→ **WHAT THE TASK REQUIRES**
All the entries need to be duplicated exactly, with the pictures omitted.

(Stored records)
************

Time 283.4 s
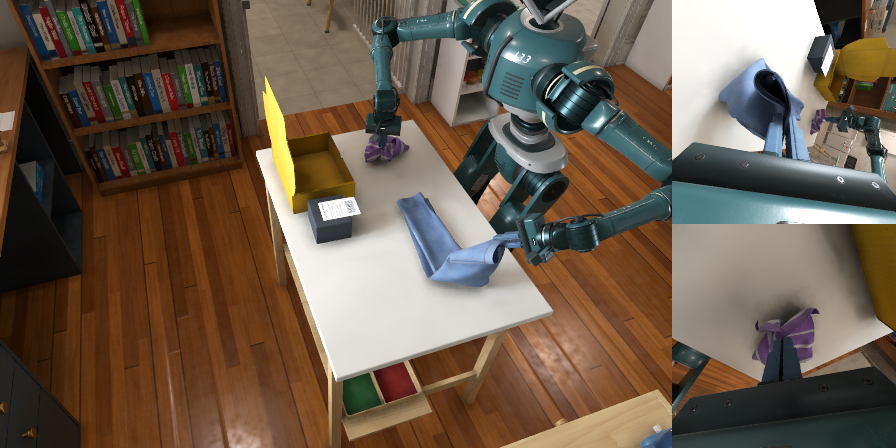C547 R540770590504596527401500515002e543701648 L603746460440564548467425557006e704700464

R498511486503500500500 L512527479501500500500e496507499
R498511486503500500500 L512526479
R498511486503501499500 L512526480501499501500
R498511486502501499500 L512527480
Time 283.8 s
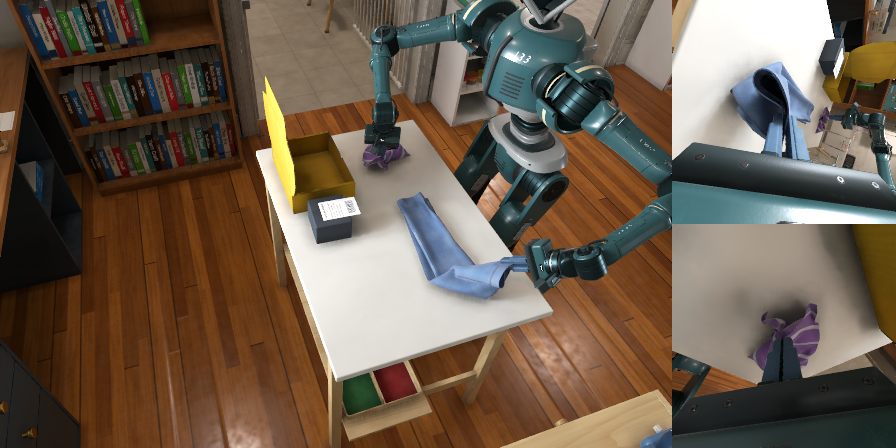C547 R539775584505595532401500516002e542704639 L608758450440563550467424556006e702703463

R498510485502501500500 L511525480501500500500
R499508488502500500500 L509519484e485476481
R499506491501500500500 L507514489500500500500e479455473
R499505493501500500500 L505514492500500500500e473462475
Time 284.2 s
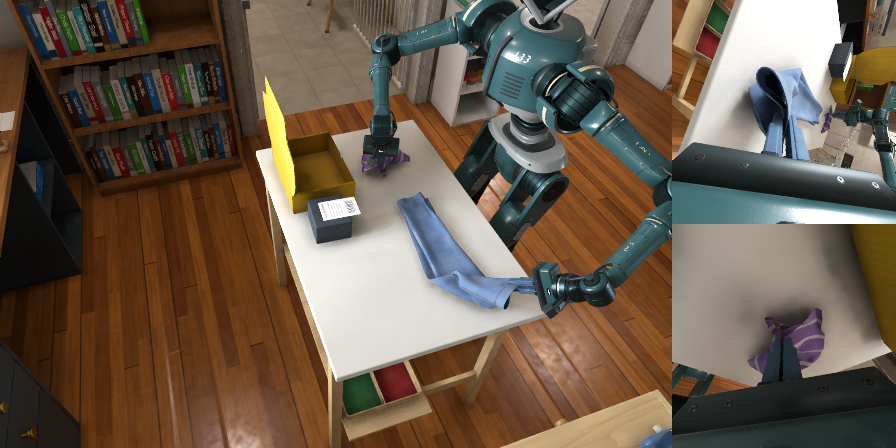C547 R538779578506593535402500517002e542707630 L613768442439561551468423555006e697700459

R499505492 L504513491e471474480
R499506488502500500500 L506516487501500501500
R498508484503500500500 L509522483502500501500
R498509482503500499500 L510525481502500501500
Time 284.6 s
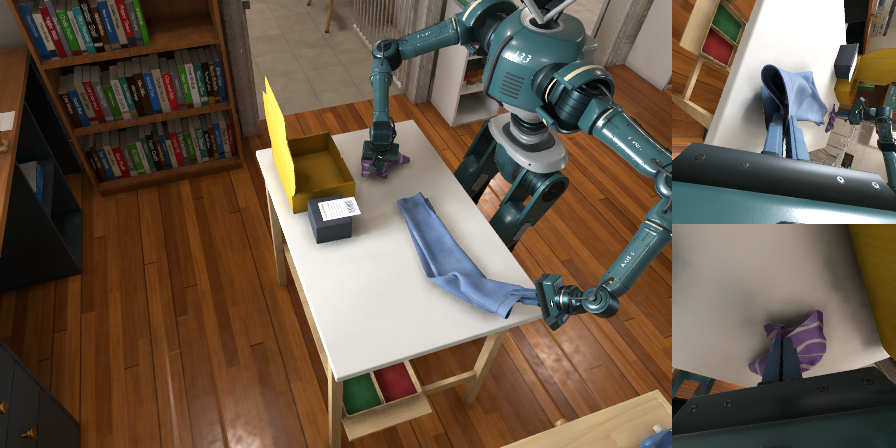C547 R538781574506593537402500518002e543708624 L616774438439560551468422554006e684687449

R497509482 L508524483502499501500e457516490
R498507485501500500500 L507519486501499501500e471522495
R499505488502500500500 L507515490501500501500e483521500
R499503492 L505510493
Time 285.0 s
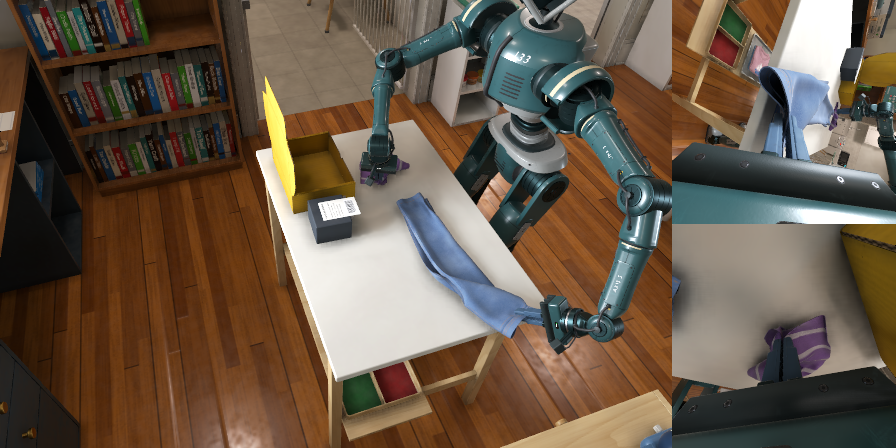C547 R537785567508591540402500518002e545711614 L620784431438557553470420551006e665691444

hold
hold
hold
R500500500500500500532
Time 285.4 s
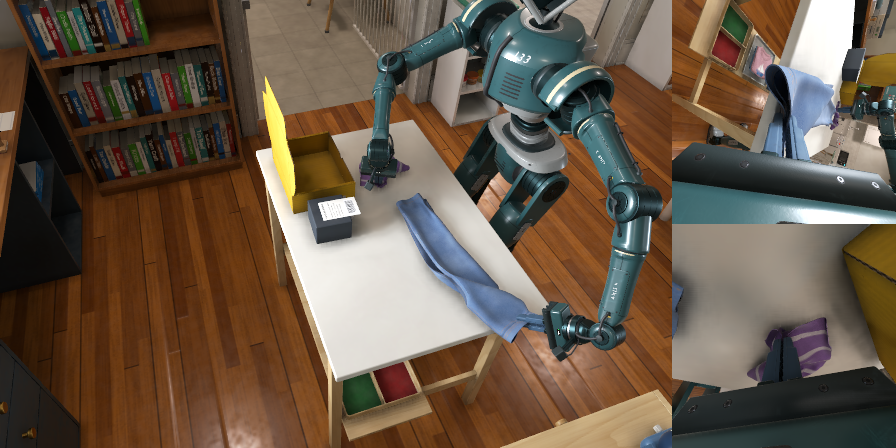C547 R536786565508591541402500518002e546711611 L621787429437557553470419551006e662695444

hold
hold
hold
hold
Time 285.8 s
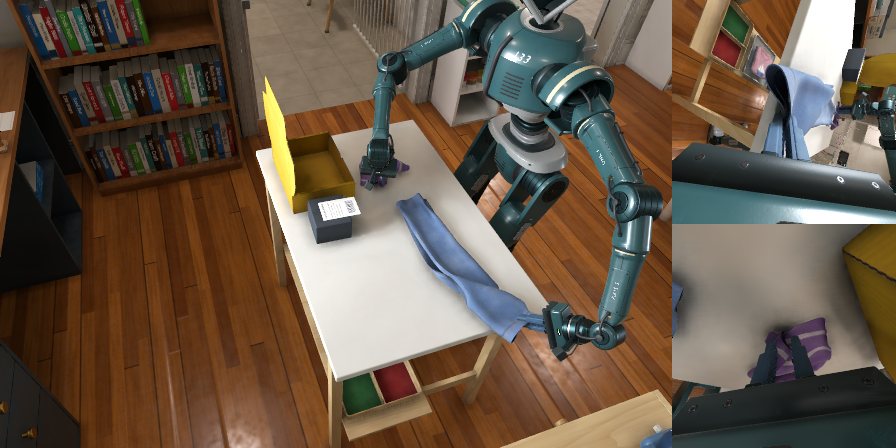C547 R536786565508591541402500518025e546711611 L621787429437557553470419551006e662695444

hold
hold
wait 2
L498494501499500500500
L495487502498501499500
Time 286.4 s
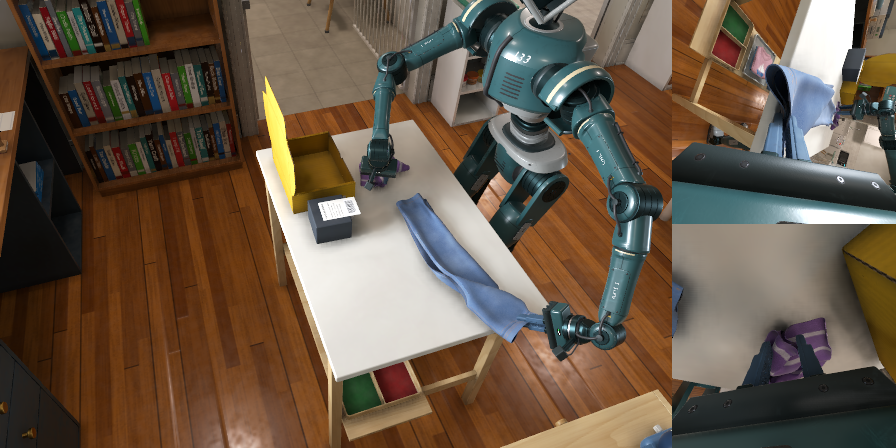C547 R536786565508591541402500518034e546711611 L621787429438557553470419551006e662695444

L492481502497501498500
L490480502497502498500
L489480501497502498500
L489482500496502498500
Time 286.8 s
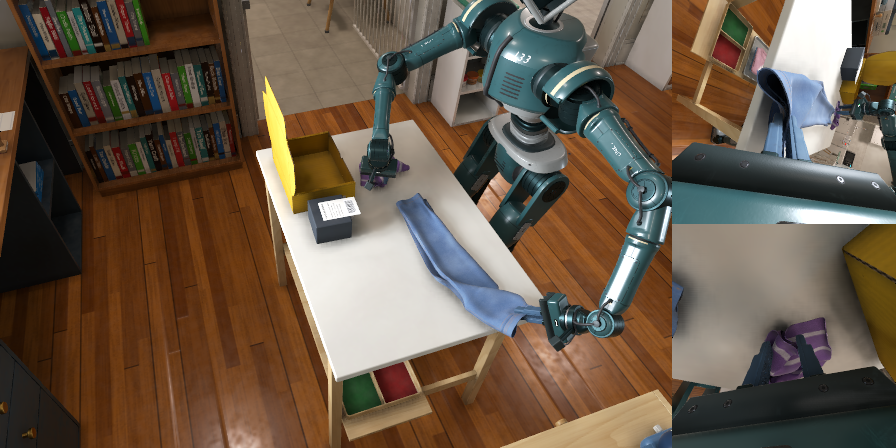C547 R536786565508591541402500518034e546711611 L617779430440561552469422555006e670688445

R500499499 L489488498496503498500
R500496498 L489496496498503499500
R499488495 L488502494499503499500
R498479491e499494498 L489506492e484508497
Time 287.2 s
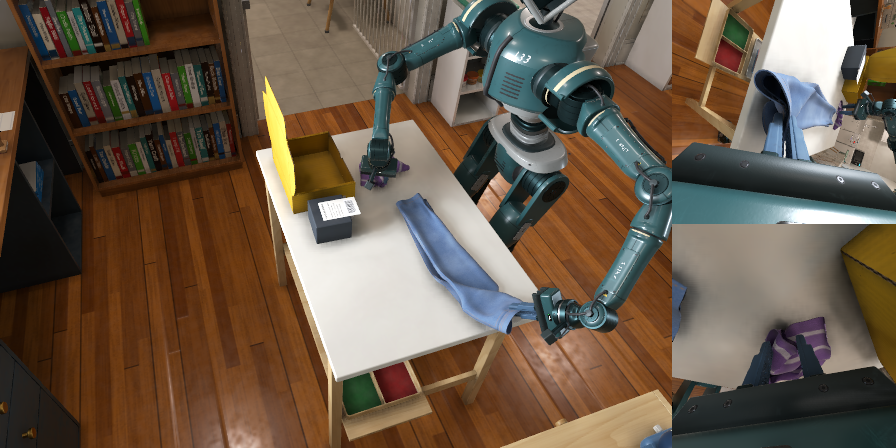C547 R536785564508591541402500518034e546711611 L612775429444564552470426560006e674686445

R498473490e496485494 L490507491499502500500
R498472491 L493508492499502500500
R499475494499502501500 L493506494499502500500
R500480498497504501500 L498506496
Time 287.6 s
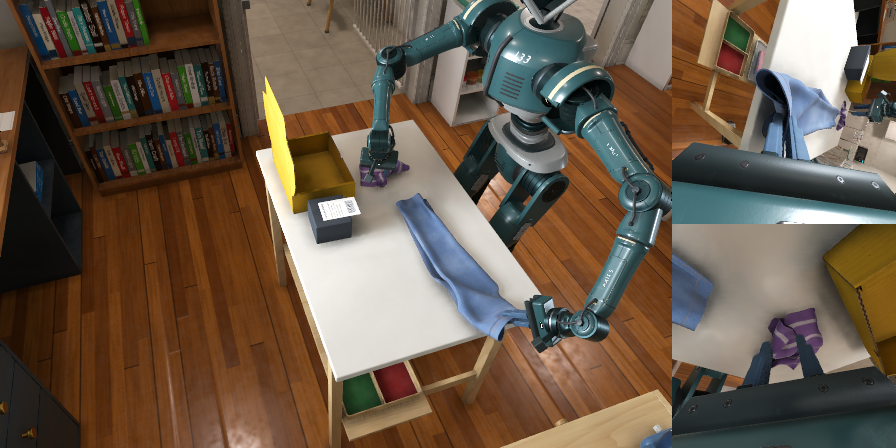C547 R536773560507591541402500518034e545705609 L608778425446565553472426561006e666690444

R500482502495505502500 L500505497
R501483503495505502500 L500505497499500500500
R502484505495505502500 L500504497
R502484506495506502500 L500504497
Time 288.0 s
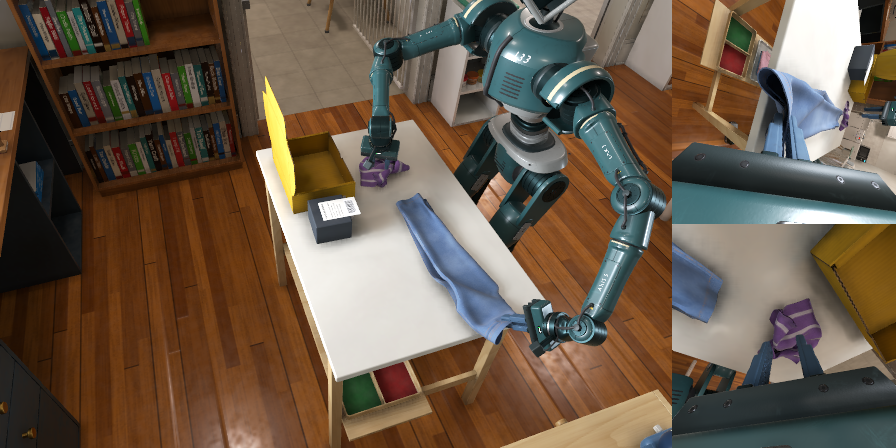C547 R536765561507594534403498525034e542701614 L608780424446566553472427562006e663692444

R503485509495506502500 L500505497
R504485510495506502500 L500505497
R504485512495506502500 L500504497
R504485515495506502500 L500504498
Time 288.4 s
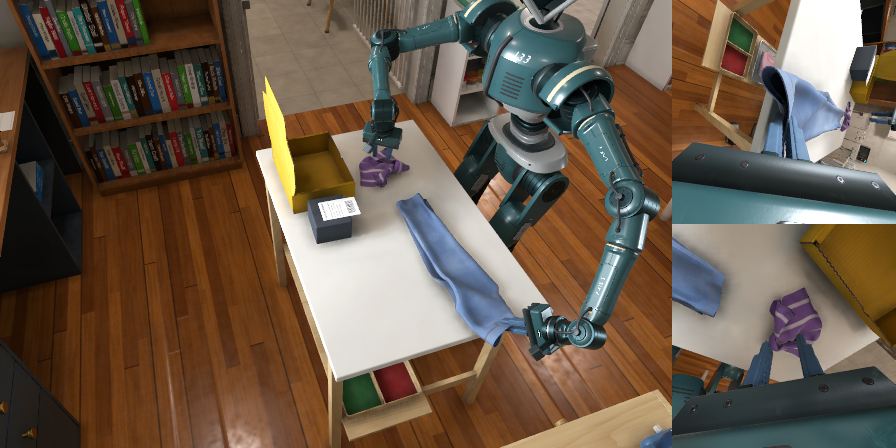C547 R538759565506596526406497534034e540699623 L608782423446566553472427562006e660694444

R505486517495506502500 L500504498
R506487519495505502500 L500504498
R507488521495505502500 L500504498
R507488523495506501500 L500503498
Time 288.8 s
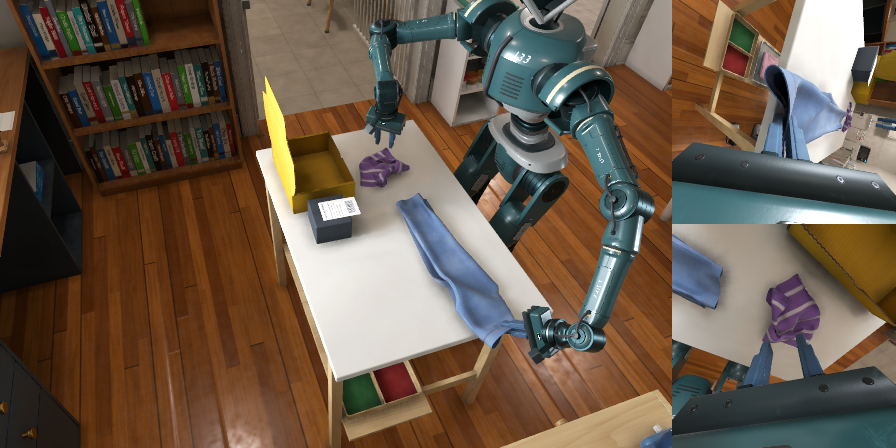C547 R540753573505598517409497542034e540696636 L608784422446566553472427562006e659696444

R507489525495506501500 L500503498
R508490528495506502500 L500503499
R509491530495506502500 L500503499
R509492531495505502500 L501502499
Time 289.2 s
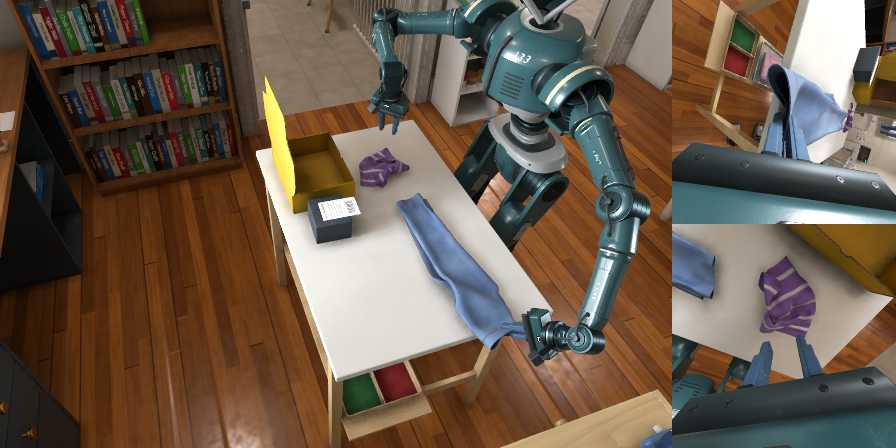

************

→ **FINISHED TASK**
Time 283.4 s
C547 R540770590504596527401500515002e543701648 L603746460440564548467425557006e704700464

R498511486503500500500 L512527479501500500500e496507499
R498511486503500500500 L512526479
R498511486503501499500 L512526480501499501500
R498511486502501499500 L512527480
Time 283.8 s
C547 R539775584505595532401500516002e542704639 L608758450440563550467424556006e702703463

R498510485502501500500 L511525480501500500500
R499508488502500500500 L509519484e485476481
R499506491501500500500 L507514489500500500500e479455473
R499505493501500500500 L505514492500500500500e473462475
Time 284.2 s
C547 R538779578506593535402500517002e542707630 L613768442439561551468423555006e697700459

R499505492 L504513491e471474480
R499506488502500500500 L506516487501500501500
R498508484503500500500 L509522483502500501500
R498509482503500499500 L510525481502500501500
Time 284.6 s
C547 R538781574506593537402500518002e543708624 L616774438439560551468422554006e684687449

R497509482 L508524483502499501500e457516490
R498507485501500500500 L507519486501499501500e471522495
R499505488502500500500 L507515490501500501500e483521500
R499503492 L505510493
Time 285.0 s
C547 R537785567508591540402500518002e545711614 L620784431438557553470420551006e665691444

hold
hold
hold
R500500500500500500532
Time 285.4 s
C547 R536786565508591541402500518002e546711611 L621787429437557553470419551006e662695444

hold
hold
hold
hold
Time 285.8 s
C547 R536786565508591541402500518025e546711611 L621787429437557553470419551006e662695444

hold
hold
wait 2
L498494501499500500500
L495487502498501499500
Time 286.4 s
C547 R536786565508591541402500518034e546711611 L621787429438557553470419551006e662695444

L492481502497501498500
L490480502497502498500
L489480501497502498500
L489482500496502498500
Time 286.8 s
C547 R536786565508591541402500518034e546711611 L617779430440561552469422555006e670688445

R500499499 L489488498496503498500
R500496498 L489496496498503499500
R499488495 L488502494499503499500
R498479491e499494498 L489506492e484508497
Time 287.2 s
C547 R536785564508591541402500518034e546711611 L612775429444564552470426560006e674686445

R498473490e496485494 L490507491499502500500
R498472491 L493508492499502500500
R499475494499502501500 L493506494499502500500
R500480498497504501500 L498506496
Time 287.6 s
C547 R536773560507591541402500518034e545705609 L608778425446565553472426561006e666690444

R500482502495505502500 L500505497
R501483503495505502500 L500505497499500500500
R502484505495505502500 L500504497
R502484506495506502500 L500504497
Time 288.0 s
C547 R536765561507594534403498525034e542701614 L608780424446566553472427562006e663692444

R503485509495506502500 L500505497
R504485510495506502500 L500505497
R504485512495506502500 L500504497
R504485515495506502500 L500504498
Time 288.4 s
C547 R538759565506596526406497534034e540699623 L608782423446566553472427562006e660694444

R505486517495506502500 L500504498
R506487519495505502500 L500504498
R507488521495505502500 L500504498
R507488523495506501500 L500503498
Time 288.8 s
C547 R540753573505598517409497542034e540696636 L608784422446566553472427562006e659696444

R507489525495506501500 L500503498
R508490528495506502500 L500503499
R509491530495506502500 L500503499
R509492531495505502500 L501502499
Time 289.2 s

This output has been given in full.